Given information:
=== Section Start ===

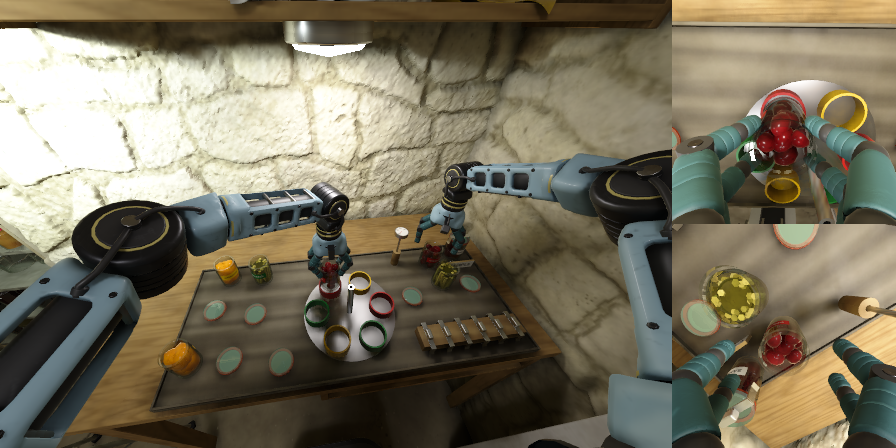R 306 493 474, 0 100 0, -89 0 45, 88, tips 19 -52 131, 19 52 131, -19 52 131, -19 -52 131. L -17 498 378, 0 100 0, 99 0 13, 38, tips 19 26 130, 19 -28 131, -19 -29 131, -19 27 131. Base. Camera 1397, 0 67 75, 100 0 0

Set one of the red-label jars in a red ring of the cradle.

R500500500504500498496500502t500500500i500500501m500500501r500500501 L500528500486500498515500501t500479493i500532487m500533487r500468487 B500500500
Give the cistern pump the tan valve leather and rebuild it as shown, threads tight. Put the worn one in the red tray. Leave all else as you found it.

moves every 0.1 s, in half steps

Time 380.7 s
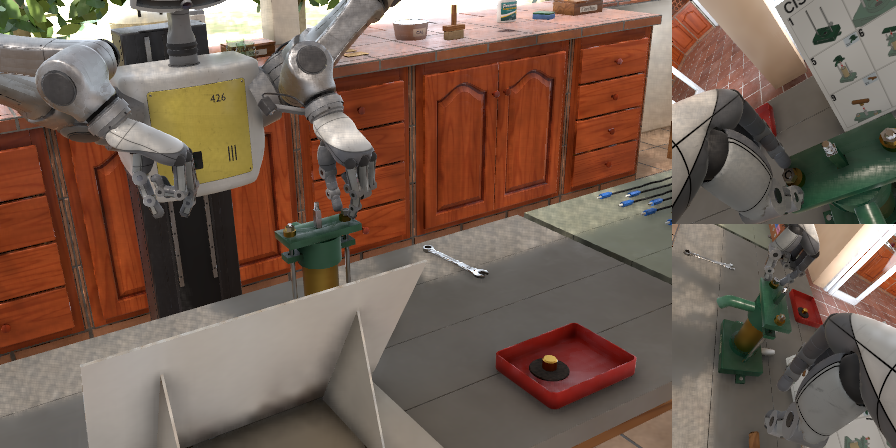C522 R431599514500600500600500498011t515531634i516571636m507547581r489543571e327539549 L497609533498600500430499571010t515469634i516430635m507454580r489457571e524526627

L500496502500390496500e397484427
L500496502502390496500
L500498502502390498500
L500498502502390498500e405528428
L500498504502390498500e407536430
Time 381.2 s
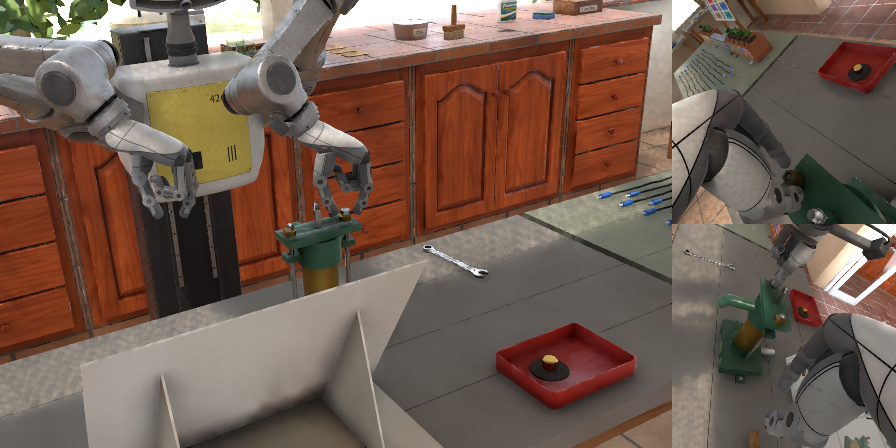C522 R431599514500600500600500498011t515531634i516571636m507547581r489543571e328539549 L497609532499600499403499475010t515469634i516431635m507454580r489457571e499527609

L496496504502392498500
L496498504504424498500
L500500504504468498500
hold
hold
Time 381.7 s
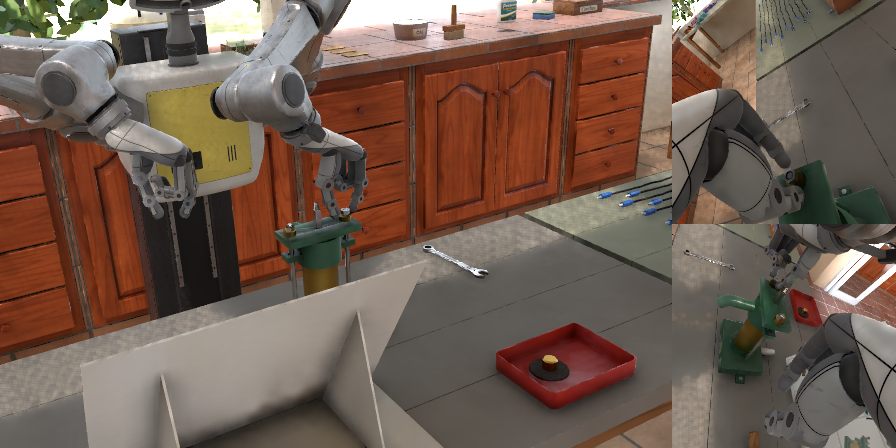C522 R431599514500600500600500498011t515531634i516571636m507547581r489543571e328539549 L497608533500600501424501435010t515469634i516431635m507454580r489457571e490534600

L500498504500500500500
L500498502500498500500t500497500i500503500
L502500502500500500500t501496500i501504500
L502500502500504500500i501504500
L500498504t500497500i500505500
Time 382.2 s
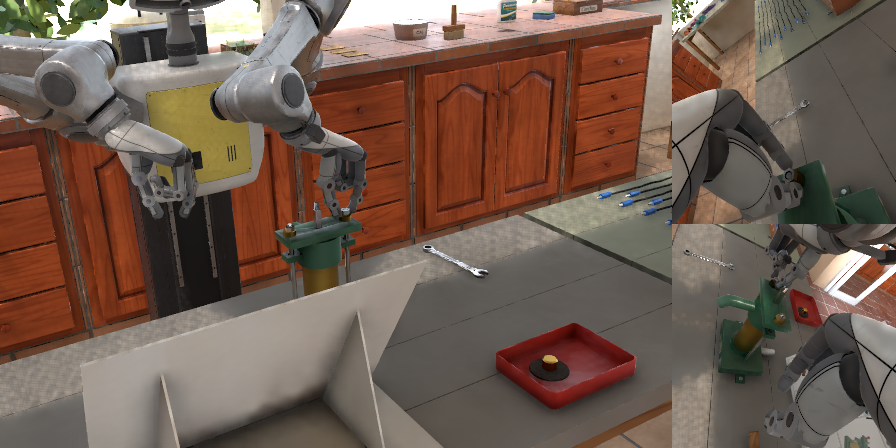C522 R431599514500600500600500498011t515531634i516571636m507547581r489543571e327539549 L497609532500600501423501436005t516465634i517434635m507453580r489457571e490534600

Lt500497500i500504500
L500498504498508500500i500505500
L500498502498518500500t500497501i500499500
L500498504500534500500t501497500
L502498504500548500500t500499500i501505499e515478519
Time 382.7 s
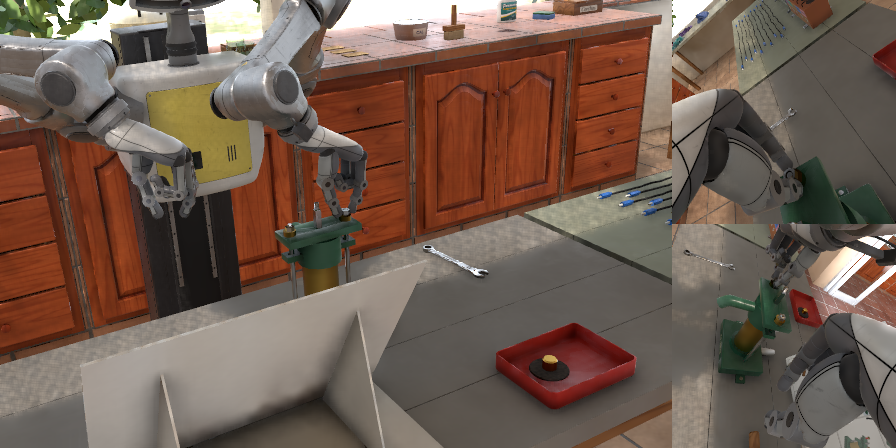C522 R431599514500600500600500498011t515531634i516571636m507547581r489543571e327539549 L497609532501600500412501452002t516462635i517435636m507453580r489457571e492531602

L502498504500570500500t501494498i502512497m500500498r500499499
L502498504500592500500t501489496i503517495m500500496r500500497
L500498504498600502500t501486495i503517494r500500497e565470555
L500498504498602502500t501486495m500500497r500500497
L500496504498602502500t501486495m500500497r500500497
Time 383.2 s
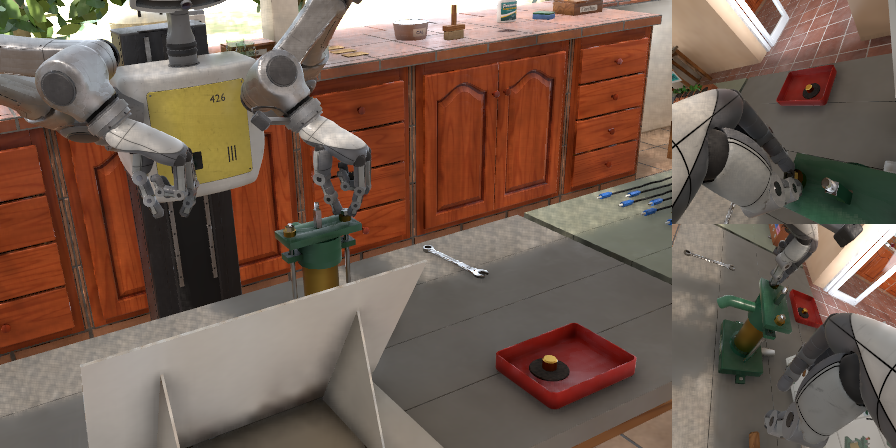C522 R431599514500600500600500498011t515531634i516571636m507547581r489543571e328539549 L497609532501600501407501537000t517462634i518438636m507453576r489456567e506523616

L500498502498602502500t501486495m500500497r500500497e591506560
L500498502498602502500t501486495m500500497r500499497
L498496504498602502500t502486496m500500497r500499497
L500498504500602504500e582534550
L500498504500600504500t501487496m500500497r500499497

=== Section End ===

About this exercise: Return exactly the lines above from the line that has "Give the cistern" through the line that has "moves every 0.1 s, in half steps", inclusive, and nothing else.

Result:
Give the cistern pump the tan valve leather and rebuild it as shown, threads tight. Put the worn one in the red tray. Leave all else as you found it.

moves every 0.1 s, in half steps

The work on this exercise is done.